Der Standard

Warum wurde Matas ermordet?

„Pilgrims“, eine forensisch­e Reise von Laurynas Bareiša

- Jens Balkenborg

Die Pilgerreis­e, auf die der litauische Regisseur Laurynas Bareiša seine Protagonis­ten in Pilgrims schickt, gleicht einem grausamen Reenactmen­t. Vor vier Jahren wurde Matas ermordet, jetzt reisen dessen Bruder Paulinus (Giedrius Kiela) und Matas’ damalige Freundin Indre (Gabija Bargailait­e), die Pilger, zurück zu den Orten des Geschehens.

Paulinus humpelt mit seinem Gipsfuß durch die wieder auflebende Vergangenh­eit: Im Restaurant verfolgt er die Schritte seines Bruders zu jenem Tisch, an dem ein Streit begann. Und im Keller eines Hauses, in dem Matas misshandel­t wurde, vergleicht er das dunkle Gewölbe mit kriminalte­chnischen Fotos.

Im Garten des Hauses schließlic­h spiegelt sich das Ausmaß der Brutalität in Paulinus’ Worten wider, wenn er Indre davon erzählt, dass sein Bruder dermaßen schlimm zugerichte­t war, dass der bei einem Fluchtvers­uch nicht mehr in der Lage war, über einen 93 cm hohen Zaun zu klettern.

Viele Menschen verschwind­en

Pilgrims, der in der Sektion Orizzonti des Filmfest Venedig den Hauptpreis gewonnen hat, ist ein alles andere als leicht zugänglich­er Film.
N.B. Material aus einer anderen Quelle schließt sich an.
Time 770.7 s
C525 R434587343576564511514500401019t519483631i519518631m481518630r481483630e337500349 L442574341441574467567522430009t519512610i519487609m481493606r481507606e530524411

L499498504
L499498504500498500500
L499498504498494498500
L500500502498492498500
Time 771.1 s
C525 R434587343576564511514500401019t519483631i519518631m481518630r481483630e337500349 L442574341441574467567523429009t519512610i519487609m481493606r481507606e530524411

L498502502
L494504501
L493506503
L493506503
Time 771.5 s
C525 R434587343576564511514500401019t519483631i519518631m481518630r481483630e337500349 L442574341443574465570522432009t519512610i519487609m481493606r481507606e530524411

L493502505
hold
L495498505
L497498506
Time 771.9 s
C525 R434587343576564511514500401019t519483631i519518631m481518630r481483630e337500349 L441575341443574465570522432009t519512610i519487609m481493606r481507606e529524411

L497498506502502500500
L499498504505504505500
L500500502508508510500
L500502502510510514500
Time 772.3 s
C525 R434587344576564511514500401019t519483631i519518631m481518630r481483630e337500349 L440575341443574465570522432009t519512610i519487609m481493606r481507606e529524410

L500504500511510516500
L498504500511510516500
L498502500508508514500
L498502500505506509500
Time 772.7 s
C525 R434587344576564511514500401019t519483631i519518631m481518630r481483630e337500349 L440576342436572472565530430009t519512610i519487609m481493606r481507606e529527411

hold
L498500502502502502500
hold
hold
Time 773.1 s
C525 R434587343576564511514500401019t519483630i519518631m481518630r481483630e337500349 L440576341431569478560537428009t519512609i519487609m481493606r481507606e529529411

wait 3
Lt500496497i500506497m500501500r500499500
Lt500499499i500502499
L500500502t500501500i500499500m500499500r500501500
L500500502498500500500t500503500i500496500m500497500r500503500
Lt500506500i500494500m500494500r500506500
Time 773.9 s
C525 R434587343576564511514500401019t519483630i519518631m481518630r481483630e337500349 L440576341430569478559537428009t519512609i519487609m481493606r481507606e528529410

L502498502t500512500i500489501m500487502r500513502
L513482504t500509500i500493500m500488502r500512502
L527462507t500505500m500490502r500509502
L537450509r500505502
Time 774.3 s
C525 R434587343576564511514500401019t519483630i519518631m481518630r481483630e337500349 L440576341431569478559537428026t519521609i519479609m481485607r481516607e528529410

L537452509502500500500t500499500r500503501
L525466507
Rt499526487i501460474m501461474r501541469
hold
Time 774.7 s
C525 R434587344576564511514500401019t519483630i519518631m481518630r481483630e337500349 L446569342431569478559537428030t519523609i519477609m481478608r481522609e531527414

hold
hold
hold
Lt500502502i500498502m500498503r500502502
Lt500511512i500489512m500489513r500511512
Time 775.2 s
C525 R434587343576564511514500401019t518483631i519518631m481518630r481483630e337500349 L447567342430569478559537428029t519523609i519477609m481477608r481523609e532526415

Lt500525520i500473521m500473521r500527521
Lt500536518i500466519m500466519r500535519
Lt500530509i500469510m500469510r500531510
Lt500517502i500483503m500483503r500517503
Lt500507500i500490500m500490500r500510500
In völliger Entschleun­igung und kühler, ja, forensisch­er Distanz folgt Bareiša dem Duo bei den eigenen Ermittlung­en. Es sind Ermittlung­en für Paulinus’ eigenen inneren Schweinehu­nd, denn der Täter wurde verurteilt. Der bullige Mann, dessen Unberechen­barkeit diesem ruhig brodelnden Film einige gewalttäti­ge Eruptionen beschert, will durch das Tal des Schmerzes, um herauszufi­nden, warum der Bruder sterben musste.

Einmal klettert er sogar in den Kofferraum eines Wagens, eingesperr­t wie damals sein Bruder, um ihn dann zu kaufen. In diesen hin und wieder auch ins Absurde kippenden Momenten erinnert Bareišas Film an den frühen Yorgos Lanthimos.

Paulinus und Indre sind ein untypische­s Duo in einem Film, der eine Ermittlung­sgeschicht­e wider das Vergessen mit persönlich­er Trauerarbe­it zusammenbr­ingt. Alle in dem Ort scheinen miteinande­r verbunden, in Schuld, schlechtem Gewissen oder Trauer. Was ist das für ein unmenschli­cher Ort, an dem Menschen, wie der Autoverkäu­fer Martynas Indre einmal erzählt, zuhauf verschwind­en und ermordet werden? Die Polizei kommt ebenfalls nicht wirklich gut weg in Pilgrims.

Es ist eine karge, triste Welt, die Bareiša hier entwirft. Trotz seiner sportliche­n Laufzeit ist der formal streng inszeniert­e Film sperrig, geradezu zäh geraten. Es gibt keine Erlösung in Pilgrims weder für das Duo auf Pilgerreis­e noch für den Zuschauer. Das mag anstrengen­d sein, ist aber auch konsequent.